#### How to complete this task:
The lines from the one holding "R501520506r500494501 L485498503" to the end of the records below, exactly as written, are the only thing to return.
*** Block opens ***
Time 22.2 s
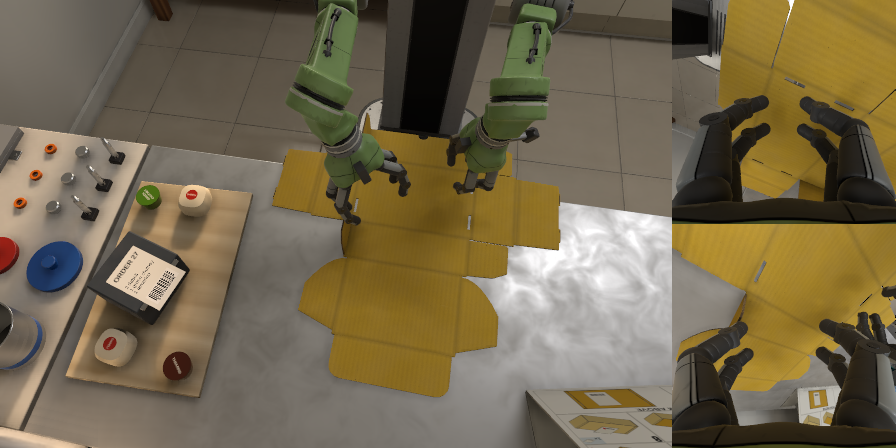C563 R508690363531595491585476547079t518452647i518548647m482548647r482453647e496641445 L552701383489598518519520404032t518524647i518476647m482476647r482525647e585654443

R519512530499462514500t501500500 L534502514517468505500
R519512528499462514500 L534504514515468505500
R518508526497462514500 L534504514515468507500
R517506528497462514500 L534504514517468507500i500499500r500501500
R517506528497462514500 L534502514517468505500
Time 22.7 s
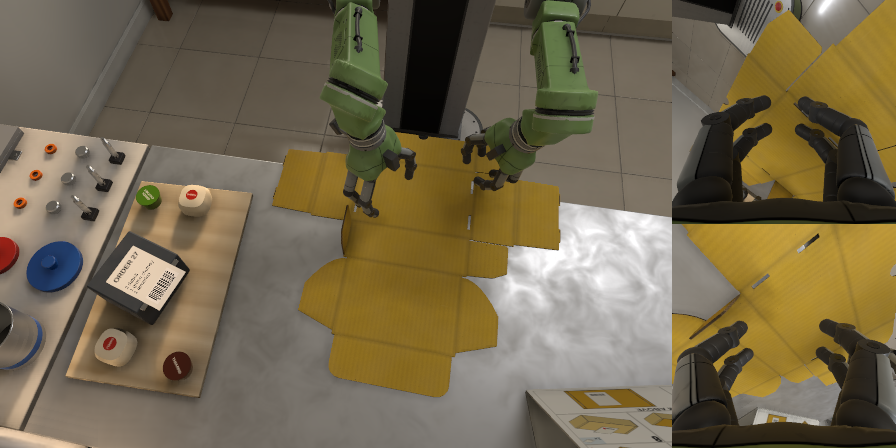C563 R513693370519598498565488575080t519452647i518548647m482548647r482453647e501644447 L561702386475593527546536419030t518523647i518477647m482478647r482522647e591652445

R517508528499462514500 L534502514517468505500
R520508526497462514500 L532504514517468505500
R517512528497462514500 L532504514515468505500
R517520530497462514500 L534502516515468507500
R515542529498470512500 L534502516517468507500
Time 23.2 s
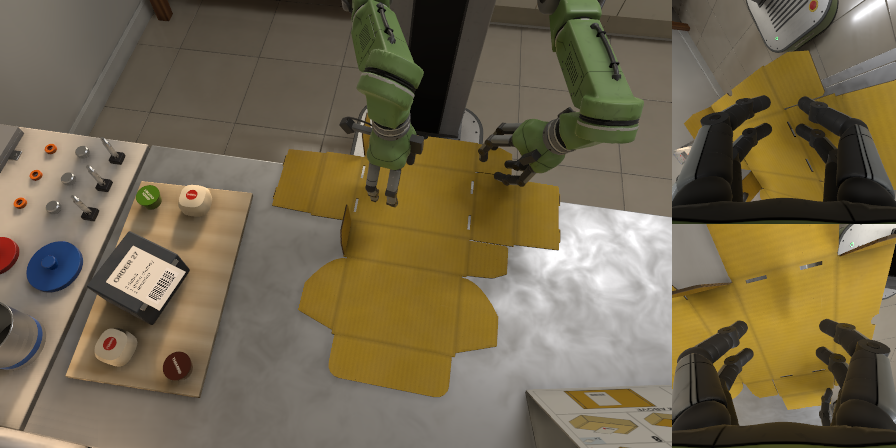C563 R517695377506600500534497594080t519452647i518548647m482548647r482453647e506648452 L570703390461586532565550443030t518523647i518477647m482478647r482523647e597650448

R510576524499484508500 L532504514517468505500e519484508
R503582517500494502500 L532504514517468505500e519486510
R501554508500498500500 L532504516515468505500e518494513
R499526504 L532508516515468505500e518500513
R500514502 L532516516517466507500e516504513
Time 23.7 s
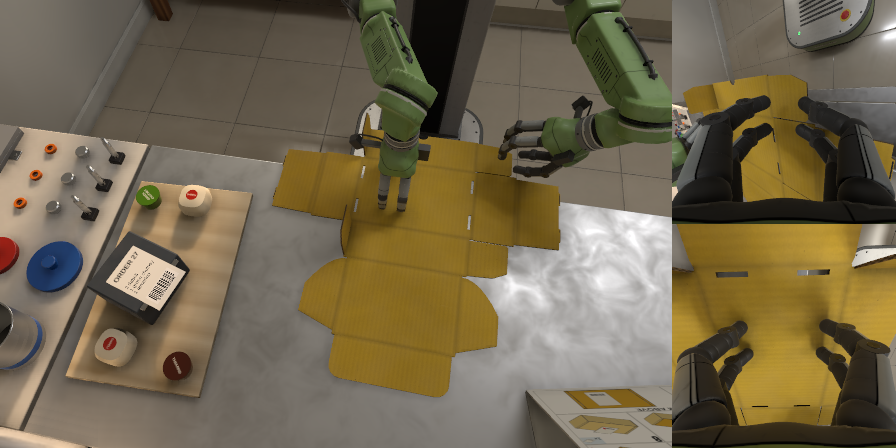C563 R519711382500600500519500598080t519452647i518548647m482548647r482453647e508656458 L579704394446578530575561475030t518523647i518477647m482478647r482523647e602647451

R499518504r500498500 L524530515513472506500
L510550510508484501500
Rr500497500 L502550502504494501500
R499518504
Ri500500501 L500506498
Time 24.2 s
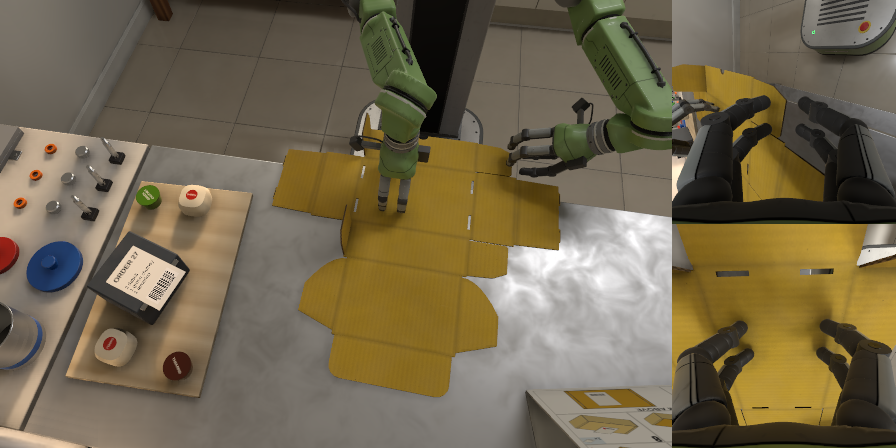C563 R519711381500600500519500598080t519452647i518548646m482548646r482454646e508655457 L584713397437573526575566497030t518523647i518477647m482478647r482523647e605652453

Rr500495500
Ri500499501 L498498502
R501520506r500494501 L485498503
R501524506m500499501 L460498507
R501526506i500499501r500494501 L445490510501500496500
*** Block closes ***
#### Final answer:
R501520506r500494501 L485498503
R501524506m500499501 L460498507
R501526506i500499501r500494501 L445490510501500496500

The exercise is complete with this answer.